Nous travaillons également avec le Laboratoire d'études du comportement des bétons et des argiles (Lecba) du CEA sur l’étude du comportement du béton sous irradiation, notamment celui qui est utilisé pour le stockage des déchets nucléaires. »
Des industriels issus des domaines de la défense et de l’électronique, tout comme des chercheurs ou sociétés travaillant dans le domaine du spatial (irradiation d’étoupilles pyrotechniques destinées à permettre le mouvement d’un élément pour un satellite envoyé dans l’espace et soumis au rayonnement cosmique), font par ailleurs appel au Labra pour un contrôle de leurs matériels exposés aux rayonnements ionisants.
Le Labra effectue des études sur mesure, adaptés aux besoins des industriels qui le sollicitent. «
Nous accompagnons nos clients depuis la prise en compte de leurs besoins (rayonnements, conditions d’irradiation, débit de dose...) jusqu’à la facturation », expose Philippe, chef de projet et point d’entrée des clients du Labra pour les demandes d’irradiation. Le carnet de commandes du Labra est constamment plein, tant la qualité des tests et contrôles menés par le laboratoire est reconnu par ses clients !

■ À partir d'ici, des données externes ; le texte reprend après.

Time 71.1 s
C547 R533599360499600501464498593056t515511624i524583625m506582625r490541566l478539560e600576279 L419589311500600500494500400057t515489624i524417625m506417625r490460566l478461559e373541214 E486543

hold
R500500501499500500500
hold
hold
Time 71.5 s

Au Labra, l'irradiateur Pagure permet de réaliser des irradiations de vieillissement de petits matériels. © P. Stroppa / CEA
Encadré
Des équipements de pointe
Le Labra possède un panel d’équipements de pointe, dont deux irradiateurs gamma, appelés Poséidon et Pagure, ainsi qu’un accélérateur d’électron, nommé Vulcain, en activité depuis sa création en 1969. Comme dans toute installation nucléaire de base (INB), les irradiations sont conduites au Labra dans des conditions de sûreté et de sécurité très strictes.

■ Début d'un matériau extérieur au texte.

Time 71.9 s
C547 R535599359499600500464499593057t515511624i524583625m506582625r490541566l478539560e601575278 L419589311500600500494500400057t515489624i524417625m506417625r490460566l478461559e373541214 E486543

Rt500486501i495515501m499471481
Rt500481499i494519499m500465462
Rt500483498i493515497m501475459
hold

Poséidon est un irradiateur industriel de type piscine doté d’un caisson étanche et immergeable, appelé Caline, permettant des irradiations longues dans les conditions de tests demandés par les industriels du parc électronucléaire.
Caline est une cellule étanche, de dimensions 2,60 x 1,90 x 1,58 m, qui peut être immergée dans la piscine de l'irradiateur Poseidon. © P. Stroppa / CEA
Caline permet une irradiation en simultané de celles réalisées en casemate. Dans la casemate de Poséidon, il est possible d’irradier des matériels à de très forts débits de dose, ce qui est idéal pour tester leur résistance et leur vieillissement. C’est donc Poséidon qui est utilisé pour qualifier le matériel du parc électronucléaire français et effectuer la radio-stérilisation des dispositifs médicaux. Pour ce faire, des sources scellées de cobalt 60 sont disposées sur un chariot porte-sources, au fond de la piscine. Le chariot porte-sources va ensuite sortir de l’enceinte immergeable pour irradier le matériel situé dans la casemate surmontant la piscine, puis redescendre une fois l’irradiation terminée. «
Cette piscine, qui fait 5,5 mètres de profondeur, permet de garantir qu’il n’y a pas de rayonnement radioactif sortant à la surface, l’épaisseur d’eau apportant une protection biologique, complète Thierry.
Le niveau d’eau est donc constamment surveillé. L’autre protection biologique est l’épaisseur des murs (entre 1,80 mètre et 2 mètres d’épaisseur) de la casemate de l’irradiateur. Aucun rayonnement ne peut sortir de la casemate lors de l’irradiation. »
1Un gray représente l'énergie d'un rayonnement ionisant apportant une énergie d'un joule à un milieu homogène d'une masse d'un kilogramme. Le gray est notamment utilisé pour apprécier les effets déterministes de fortes irradiations sur l'homme. (source : Wikipedia).
2Quantité par seconde de dose reçue.